Dogs, horses and even cats have been and are being used as therapy animals. Dogs help the physically disabled;cats keep good company and horses help the physically, mentally and emotionally disabled.
Initially, dogs were the go-to animals when it came to animal-assisted therapy (AAT). There was, I think, this mistaken notion that cats wouldn’t be good at it — that they would squirm, scratch and freak out in general.
Fortunately, that notion has fallen by the wayside, and cats are coming into their own as furry therapists. A couple of my friends are in the process of getting their cats — one of them a three-legged rescue with the unfortunate name of Legolas — trained to be pet therapy volunteers.
Therapy cats help all sorts of people. For elderly people like Bunny, they provide stimulation and non-threatening contact. They stimulate seniors’ mental faculties and help them recover more quickly from illnesses. One study conducted in nursing homes in New York, Missouri and Texas showed that AAT resulted in patients’ medication costs dropping an average of 69 percent.
Then there are children and teens with autism and other disorders. Cats seem to be able to unlock the person trapped within by sheer virtue of their quiet understanding.
Obviously, certain cats are better suited to AAT than others. Jake, a handsome ruddy Abyssinianbelonging to writer-photographer-cartoonist Coco Koh (The Daily Abyssinian), took to it like this was the work he’d been born to do. Abys are generally pretty sociable cats, and Jake has a sort of Cary Grant charm and aplomb.

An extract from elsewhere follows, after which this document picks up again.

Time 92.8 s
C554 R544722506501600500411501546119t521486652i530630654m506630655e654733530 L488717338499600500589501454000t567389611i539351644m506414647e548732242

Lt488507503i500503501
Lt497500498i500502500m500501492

He has been a therapy cat since September 2010. Koh got him certified through Pet Partners (formerly the Delta Society), the oldest AAT organization in the country.

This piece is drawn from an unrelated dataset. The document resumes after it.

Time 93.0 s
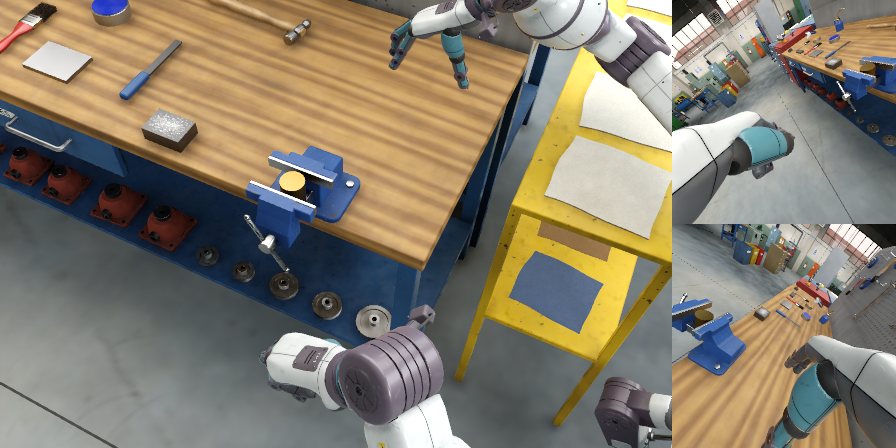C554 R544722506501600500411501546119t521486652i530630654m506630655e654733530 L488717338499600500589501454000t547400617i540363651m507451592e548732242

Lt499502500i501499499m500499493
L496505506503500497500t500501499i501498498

She herself had to take two eight-hour classes to learn “how to read your animal’s body language, how to behave around sick/elderly/mentally handicapped individuals, and how to deal with situations like someone wanting to keep your animals.” The instructors even touched on Health Insurance Portability and Accountability Act (HIPAA) laws.
“To be a therapy animal,” Koh explains, “a cat needs to be sociable and like people, but they also have to be calm and not easily startled. They need to be immune to loud noises, people yelling, other animals (dogs in particular), and unusual machinery and equipment (and the sounds they make), and they need to be comfortable in a strange environment. Having the stroller helps a lot because it’s a piece of ‘home’ in the middle of a strange space.”
Comment
Wow. No I didn't know horses guide the blind, how cool! Yes, there is a barn cat at the stable I ride at, and he is in love with my belt. Unfortunately I am allergic to cats. I like cats but I prefer horses and dogs more.
Did you know that horses can also guide the blind? Personally I've know 2 horses that guided blind pasture mates through the pasture. Plus now mini horses have been trained as seeing eye dog substitutes for humans!
A little hint on approaching cats--don't look into their eyes (dogs too), and when you ask them to approach look away while they make up their minds and finally approach. Cats are very good at telling a person where they want to be petted, though you are right that when they don't want to be petted or don't want to be petted any more they can be rather blunt about it. My universal signal for a cat I want to meet is to hang my hand down where the cat can see it, wiggle my fingers a little bit, do a few little kissing noises, and patiently wait while the cat makes up its mind while making sure I am not looking at the cat. Cats are little, they fear predators as much any small animal.